Separei da alemoa mas não do desejo de buscar uma vida mais saudável. Um amigo biólogo me falou da propriedade que adquiriu no Rio do Ouro em Maquiné, era uma terra bem barata pela precariedade de acesso. Não tinha estradas, pontes ou mesmo luz. Me interessei porque a localidade prometia natureza intocada, água potável abundante e silêncio, coisas que me são muito caras e os recursos de um professor são sempre limitadíssimos. Ali cheguei com muita disposição para construir uma casa sustentável e produzir meus próprios alimentos. A ignorância de um neorural logo mostrou suas garras, fui aprendendo duramente conhecimentos que na roça todos sabem, mas para mim eram objetos de estudo formal. Rocei um eito e fiquei feliz: pronto, agora está roçado. Mas meu amigo biólogo logo me frustrou, daqui um mês estaria tudo crescido de novo. Tomei o cuidado de preservar uma planta que achei lindíssima, com grandes flores brancas que perfumavam todo o ambiente, aqui chamada de caeté, mas em outros lugares conhecida como lírio do brejo. Ele me disse que aquilo era um inço desgraçado, uma planta exótica, que era quase impossível de remover e tinha mudado definitivamente a flora e a fauna local. Em toda beira de rio ou grota, o caeté tinha invadido e tomado conta, mas achei que era só uma bela planta nativa, estava tão integrada ao meio ambiente. Aos poucos fui percebendo outras invasões mais óbvias, mas que quando o ser humano urbano vê, desavisado, nem percebe. Grandes plantações de eucalipto e pinus que crescem rápido e tem troncos retos, foram as preferidas pelos agricultores que tiveram que abandonar as colônias depois do surgimento das leis ambientais que proibiam a queimada. Mesmo algumas daquelas lindas árvores floridas no meio da floresta também não eram nativas, mas sim trazidas de longe, a uva do Japão. Os próprios moradores eram pessoas de fora, como eu, exóticos poloneses, italianos e alemães, que estando há muito mais tempo ali, já estavam integrados a paisagem, como a uva do Japão ou os eucaliptos. Como qualquer inço, eu estava determinado a sobreviver ali naquele meio ambiente e, com grande dificuldade, consegui firmar raízes.

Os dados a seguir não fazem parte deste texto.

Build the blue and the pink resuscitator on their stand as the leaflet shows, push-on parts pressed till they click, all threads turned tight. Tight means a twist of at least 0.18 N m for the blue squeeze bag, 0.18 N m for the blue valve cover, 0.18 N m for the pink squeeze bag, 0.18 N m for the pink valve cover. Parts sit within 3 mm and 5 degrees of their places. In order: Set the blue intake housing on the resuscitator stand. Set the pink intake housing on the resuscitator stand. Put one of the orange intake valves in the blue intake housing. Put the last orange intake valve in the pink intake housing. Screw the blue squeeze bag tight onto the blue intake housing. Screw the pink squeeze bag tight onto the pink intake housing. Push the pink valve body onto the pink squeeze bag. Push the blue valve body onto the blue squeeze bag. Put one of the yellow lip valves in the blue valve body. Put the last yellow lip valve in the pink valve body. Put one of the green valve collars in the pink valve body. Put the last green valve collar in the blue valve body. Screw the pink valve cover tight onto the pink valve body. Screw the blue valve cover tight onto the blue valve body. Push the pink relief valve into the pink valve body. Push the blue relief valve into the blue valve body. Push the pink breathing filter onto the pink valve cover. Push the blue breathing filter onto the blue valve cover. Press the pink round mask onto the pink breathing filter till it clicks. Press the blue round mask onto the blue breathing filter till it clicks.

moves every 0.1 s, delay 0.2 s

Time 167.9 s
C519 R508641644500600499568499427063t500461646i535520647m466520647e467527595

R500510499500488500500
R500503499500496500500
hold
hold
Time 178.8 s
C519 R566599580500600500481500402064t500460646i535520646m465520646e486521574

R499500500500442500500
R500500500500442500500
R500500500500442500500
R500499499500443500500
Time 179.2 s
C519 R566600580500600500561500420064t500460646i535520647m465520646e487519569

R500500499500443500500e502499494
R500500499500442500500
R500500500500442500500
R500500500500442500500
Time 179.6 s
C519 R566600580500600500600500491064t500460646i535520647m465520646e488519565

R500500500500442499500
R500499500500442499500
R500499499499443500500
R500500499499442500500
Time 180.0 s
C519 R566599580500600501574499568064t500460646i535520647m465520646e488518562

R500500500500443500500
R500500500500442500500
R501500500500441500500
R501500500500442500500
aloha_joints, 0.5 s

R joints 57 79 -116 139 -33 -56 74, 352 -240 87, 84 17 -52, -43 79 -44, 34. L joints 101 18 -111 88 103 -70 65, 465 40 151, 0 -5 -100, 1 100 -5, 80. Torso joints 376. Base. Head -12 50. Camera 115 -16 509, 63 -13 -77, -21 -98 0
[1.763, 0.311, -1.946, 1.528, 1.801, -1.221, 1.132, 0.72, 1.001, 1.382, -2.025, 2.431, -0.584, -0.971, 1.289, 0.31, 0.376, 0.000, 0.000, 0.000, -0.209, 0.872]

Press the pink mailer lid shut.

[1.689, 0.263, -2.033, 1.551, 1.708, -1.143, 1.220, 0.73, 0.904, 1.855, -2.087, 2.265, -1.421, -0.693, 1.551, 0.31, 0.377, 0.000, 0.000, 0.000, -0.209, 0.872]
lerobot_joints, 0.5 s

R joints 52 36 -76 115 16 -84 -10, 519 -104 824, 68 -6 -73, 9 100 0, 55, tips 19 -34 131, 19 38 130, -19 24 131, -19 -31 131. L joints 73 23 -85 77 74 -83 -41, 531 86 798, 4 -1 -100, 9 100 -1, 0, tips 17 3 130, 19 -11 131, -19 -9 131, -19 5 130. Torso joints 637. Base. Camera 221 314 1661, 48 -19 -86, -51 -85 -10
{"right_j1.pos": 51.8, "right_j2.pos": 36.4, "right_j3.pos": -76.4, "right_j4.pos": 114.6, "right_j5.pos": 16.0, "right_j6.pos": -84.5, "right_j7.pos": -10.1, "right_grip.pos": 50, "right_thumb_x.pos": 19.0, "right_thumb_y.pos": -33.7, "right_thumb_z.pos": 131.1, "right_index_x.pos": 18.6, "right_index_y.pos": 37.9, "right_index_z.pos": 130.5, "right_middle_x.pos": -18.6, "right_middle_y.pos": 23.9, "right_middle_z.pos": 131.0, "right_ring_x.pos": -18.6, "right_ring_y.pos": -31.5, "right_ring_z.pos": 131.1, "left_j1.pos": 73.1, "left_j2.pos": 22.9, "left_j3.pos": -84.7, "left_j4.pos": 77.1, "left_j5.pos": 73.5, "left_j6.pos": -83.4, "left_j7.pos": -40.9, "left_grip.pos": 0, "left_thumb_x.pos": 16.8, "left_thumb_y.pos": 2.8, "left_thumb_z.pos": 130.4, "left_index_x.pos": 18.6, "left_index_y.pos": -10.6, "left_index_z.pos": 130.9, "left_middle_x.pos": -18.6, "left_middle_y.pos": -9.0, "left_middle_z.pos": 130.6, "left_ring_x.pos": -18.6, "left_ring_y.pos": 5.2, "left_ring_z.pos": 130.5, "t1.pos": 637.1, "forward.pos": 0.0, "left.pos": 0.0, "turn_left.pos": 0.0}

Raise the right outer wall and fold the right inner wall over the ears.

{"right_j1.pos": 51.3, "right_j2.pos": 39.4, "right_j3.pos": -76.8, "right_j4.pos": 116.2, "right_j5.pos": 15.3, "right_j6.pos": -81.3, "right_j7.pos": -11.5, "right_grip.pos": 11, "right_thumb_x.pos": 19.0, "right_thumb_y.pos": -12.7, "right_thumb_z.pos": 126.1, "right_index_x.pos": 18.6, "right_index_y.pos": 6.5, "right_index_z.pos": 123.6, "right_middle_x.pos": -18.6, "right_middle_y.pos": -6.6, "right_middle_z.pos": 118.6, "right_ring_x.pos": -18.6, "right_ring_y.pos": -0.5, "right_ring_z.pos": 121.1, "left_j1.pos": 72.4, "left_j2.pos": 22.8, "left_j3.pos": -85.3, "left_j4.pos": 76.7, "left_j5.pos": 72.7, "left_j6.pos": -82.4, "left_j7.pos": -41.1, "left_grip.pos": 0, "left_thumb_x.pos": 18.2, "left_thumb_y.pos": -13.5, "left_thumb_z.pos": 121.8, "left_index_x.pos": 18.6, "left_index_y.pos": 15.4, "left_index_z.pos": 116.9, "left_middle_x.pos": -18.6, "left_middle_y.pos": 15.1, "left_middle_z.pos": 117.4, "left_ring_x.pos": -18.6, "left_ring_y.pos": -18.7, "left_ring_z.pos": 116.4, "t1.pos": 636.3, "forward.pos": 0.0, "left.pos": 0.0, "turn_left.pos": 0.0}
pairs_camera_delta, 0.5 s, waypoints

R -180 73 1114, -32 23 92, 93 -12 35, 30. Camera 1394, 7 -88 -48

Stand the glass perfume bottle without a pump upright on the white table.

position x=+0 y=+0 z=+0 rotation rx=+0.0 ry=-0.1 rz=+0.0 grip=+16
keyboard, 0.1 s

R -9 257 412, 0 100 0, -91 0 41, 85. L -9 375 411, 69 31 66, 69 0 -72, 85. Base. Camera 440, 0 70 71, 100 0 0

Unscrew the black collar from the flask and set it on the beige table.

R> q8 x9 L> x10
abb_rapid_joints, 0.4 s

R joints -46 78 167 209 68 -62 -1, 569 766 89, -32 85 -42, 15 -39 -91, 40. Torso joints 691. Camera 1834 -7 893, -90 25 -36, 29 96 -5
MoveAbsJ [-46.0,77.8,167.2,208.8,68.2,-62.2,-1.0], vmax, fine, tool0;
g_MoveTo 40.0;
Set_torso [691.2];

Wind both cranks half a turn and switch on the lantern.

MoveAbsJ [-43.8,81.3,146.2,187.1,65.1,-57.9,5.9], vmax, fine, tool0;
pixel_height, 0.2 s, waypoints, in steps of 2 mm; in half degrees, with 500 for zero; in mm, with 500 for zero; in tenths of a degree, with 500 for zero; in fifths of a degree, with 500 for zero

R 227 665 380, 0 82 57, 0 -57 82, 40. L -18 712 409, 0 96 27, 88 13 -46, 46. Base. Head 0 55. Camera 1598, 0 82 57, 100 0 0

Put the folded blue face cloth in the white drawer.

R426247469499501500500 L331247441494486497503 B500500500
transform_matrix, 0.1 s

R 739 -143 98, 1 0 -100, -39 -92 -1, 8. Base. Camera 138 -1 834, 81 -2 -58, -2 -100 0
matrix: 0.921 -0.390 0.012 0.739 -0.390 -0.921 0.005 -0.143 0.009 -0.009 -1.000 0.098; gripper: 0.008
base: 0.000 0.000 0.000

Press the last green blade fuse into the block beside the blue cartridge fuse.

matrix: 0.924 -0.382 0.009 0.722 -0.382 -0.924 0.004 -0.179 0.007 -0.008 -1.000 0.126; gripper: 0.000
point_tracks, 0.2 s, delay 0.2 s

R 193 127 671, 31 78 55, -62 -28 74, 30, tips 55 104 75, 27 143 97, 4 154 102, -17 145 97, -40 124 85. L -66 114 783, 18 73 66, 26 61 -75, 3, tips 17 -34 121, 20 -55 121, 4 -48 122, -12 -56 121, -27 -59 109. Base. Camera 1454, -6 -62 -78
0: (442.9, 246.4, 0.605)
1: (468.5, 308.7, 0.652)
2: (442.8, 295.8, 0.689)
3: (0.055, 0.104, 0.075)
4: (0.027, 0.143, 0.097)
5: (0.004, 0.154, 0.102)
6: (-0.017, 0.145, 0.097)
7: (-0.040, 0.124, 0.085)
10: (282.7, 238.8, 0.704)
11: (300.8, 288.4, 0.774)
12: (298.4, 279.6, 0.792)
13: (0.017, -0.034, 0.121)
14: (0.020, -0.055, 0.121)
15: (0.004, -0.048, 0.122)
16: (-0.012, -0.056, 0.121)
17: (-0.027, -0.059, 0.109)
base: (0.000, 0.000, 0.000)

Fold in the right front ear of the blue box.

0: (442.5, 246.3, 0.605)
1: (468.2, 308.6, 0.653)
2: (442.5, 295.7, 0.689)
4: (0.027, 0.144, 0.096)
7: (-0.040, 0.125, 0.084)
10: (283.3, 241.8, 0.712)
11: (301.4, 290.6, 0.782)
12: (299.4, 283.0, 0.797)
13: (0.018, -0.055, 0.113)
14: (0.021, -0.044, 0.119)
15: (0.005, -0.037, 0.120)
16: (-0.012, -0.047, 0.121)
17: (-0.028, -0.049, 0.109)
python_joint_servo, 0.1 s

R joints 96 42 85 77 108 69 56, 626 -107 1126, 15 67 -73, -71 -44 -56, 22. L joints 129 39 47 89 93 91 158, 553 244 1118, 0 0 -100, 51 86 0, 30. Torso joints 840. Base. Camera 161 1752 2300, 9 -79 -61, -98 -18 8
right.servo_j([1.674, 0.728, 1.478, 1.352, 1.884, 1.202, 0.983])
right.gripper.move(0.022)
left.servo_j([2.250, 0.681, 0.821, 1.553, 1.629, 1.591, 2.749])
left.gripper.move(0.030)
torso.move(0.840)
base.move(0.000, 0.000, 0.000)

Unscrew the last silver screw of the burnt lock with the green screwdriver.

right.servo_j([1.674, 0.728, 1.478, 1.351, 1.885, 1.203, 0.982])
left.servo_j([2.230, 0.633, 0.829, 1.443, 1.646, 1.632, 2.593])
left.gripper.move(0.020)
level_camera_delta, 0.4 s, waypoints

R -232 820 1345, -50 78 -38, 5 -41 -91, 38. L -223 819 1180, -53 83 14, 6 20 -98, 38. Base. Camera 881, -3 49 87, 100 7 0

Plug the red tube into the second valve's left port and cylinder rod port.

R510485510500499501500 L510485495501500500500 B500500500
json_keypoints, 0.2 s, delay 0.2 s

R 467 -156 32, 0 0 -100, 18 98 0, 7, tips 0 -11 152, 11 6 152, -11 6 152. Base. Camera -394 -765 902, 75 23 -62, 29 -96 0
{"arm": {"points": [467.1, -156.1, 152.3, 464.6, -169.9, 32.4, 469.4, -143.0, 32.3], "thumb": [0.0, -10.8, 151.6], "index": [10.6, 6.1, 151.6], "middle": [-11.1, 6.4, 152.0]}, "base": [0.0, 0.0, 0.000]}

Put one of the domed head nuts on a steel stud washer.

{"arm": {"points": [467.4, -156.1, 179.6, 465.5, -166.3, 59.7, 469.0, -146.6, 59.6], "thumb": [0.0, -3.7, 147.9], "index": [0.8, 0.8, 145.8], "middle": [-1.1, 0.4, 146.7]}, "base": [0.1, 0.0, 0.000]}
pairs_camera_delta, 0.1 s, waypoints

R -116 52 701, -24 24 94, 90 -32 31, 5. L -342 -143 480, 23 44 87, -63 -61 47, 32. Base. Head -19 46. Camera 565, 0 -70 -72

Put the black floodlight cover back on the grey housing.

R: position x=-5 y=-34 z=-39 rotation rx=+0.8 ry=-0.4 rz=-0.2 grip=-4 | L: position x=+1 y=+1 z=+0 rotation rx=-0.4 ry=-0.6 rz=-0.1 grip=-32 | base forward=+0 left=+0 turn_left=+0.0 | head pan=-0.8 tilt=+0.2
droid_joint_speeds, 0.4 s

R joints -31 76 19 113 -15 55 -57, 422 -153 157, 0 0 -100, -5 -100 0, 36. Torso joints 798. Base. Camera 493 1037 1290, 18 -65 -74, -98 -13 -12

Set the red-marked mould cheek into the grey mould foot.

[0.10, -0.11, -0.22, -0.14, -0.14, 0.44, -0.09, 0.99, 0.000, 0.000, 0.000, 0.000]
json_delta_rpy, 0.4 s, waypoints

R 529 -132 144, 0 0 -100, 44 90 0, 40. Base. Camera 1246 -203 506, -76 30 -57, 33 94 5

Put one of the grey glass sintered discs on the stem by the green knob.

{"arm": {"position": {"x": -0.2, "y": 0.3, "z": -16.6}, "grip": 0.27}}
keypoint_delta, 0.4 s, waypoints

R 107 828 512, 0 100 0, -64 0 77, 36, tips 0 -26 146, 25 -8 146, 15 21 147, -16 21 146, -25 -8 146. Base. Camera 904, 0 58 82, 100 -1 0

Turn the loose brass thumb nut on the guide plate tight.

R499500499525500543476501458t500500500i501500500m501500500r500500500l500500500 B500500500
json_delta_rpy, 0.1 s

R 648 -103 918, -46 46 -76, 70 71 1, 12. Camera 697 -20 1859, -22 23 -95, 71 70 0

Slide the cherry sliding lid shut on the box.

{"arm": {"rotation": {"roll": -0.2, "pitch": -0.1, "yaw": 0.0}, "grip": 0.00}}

Como agricultor, percebi que morreria. Meu sistema nervoso buscou alternativas de recursos energéticos para meu empreendimento. Trabalhei numa serraria onde me foi possível entender para que tantas plantações de pinus e eucaliptos: rendem muito dinheiro para quem tem uma terrinha. A minha história de intenso trabalho braçal para garantir o sustento era agora igual a qualquer vizinho, apesar de minha total ignorância em relação aos assuntos da terra. Mas na serraria também ganhava muito pouco, eu teria que buscar alternativas melhores. Fiz concurso do estado para voltar a ser professor, profissão que havia decidido abandonar. Com a estabilidade financeira vinda de meu salário de docente, consegui os recursos energéticos necessários para prosseguir naquele sonho de morar no mato. Como educador profissional, percebi que o ser humano que aqui reside, em sua maioria, é de extrema rudeza, necessária para sobreviver em meio ambiente tão hostil. Tive alunos e alunas que com dez anos já tinham as mãos calejadas e feridas do árduo trabalho com foices e enxadas. A escola era lamentada por eles e seus pais como um mal necessário para ter acesso aos recursos do programa federal Bolsa Família. Troquei de escola atrás de uma remuneração melhor fazendo um concurso do município de Osório. Lá encontrei alunos indígenas, Mbyá Guarani, educados e silenciosos, muito diferentes dos alunos comuns. Eles, como as plantas nativas, mal abrem a boca, talvez sufocados por seres humanos exóticos, vindos de outros meio ambientes, lutam por um lugarzinho ao sol, com grande dificuldade.  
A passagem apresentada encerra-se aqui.